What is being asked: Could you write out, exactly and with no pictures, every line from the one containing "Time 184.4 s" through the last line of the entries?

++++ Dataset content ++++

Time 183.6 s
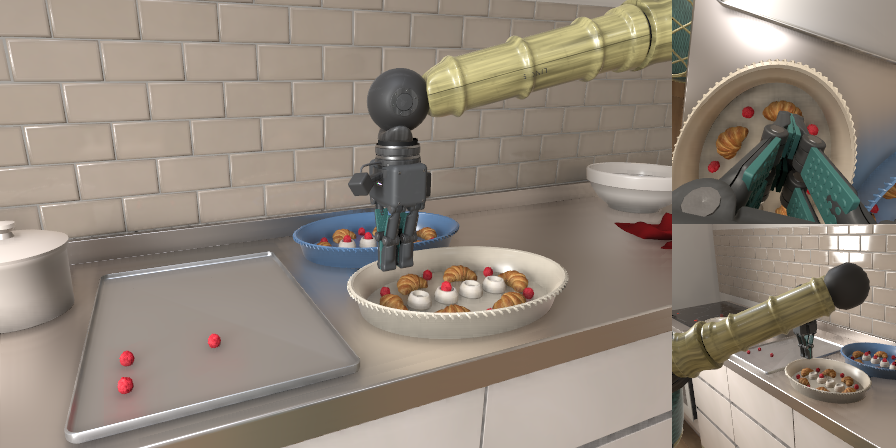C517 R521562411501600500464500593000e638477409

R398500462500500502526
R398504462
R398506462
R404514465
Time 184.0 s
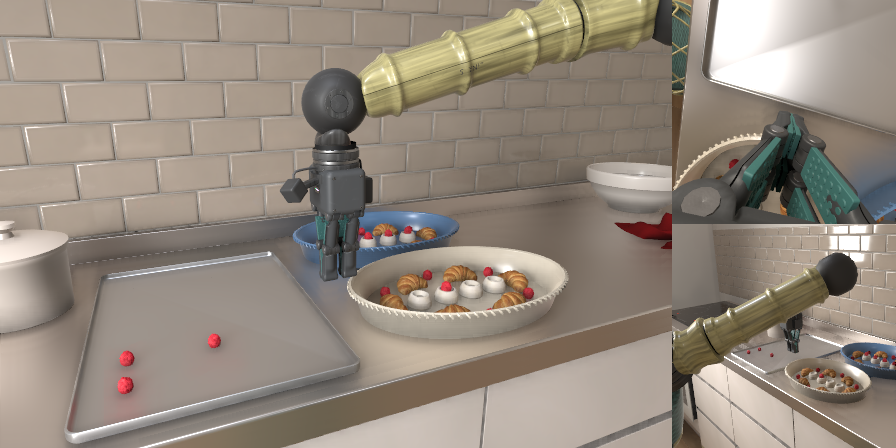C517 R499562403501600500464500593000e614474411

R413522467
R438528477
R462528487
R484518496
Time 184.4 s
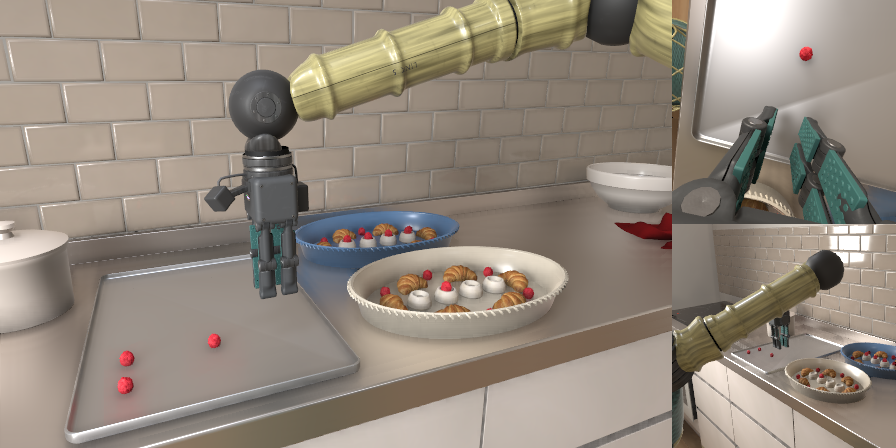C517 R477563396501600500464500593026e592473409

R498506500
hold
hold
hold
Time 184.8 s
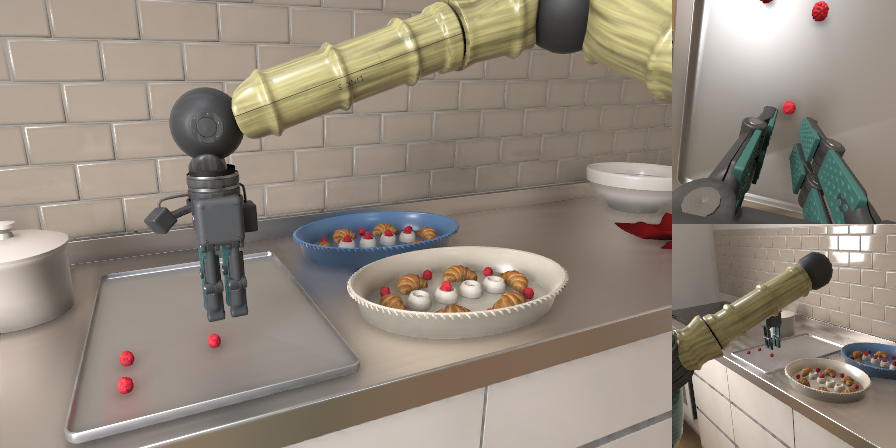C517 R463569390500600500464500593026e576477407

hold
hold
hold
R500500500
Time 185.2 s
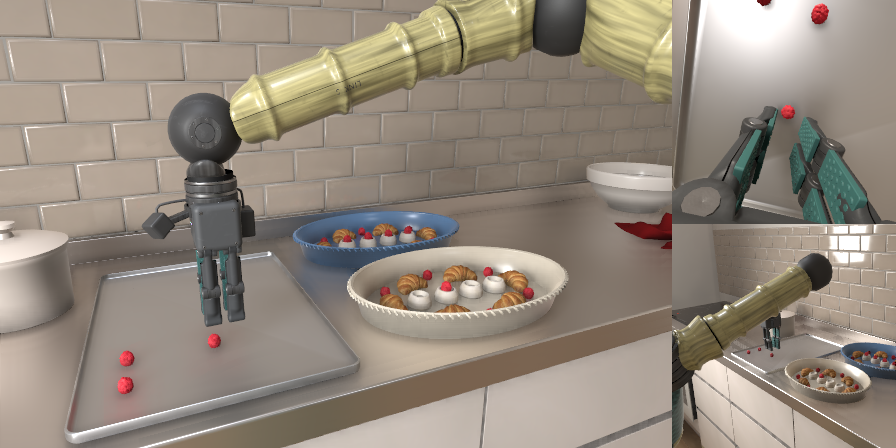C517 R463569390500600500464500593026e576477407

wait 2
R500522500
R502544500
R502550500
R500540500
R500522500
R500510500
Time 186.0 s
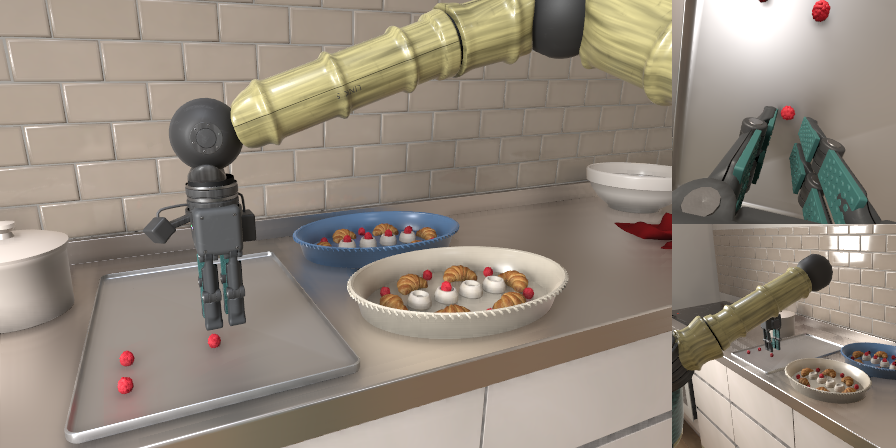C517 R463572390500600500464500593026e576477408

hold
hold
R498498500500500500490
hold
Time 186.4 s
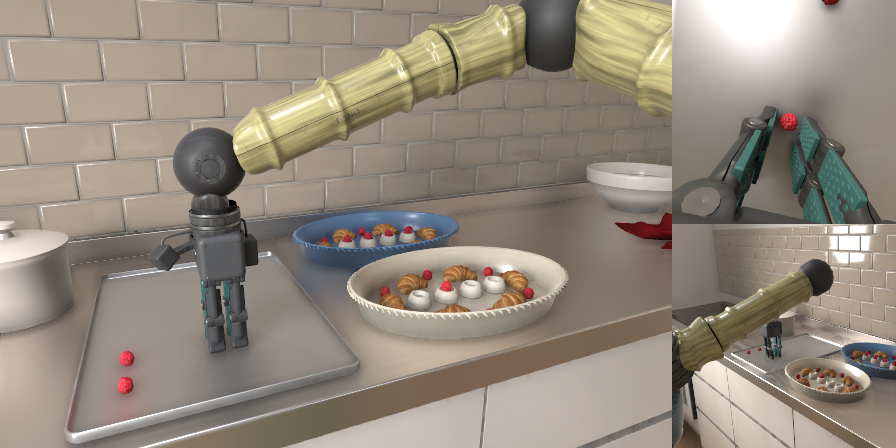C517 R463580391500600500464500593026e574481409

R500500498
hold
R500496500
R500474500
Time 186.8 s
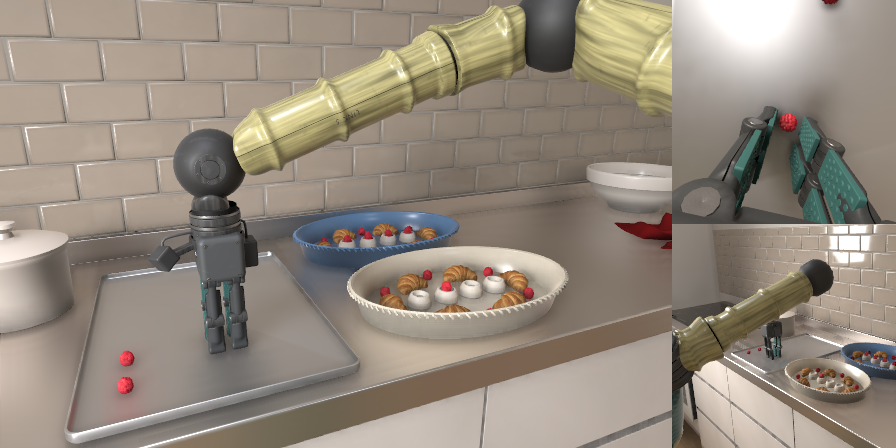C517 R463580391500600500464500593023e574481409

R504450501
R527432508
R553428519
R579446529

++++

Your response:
Time 184.4 s
C517 R477563396501600500464500593026e592473409

R498506500
hold
hold
hold
Time 184.8 s
C517 R463569390500600500464500593026e576477407

hold
hold
hold
R500500500
Time 185.2 s
C517 R463569390500600500464500593026e576477407

wait 2
R500522500
R502544500
R502550500
R500540500
R500522500
R500510500
Time 186.0 s
C517 R463572390500600500464500593026e576477408

hold
hold
R498498500500500500490
hold
Time 186.4 s
C517 R463580391500600500464500593026e574481409

R500500498
hold
R500496500
R500474500
Time 186.8 s
C517 R463580391500600500464500593023e574481409

R504450501
R527432508
R553428519
R579446529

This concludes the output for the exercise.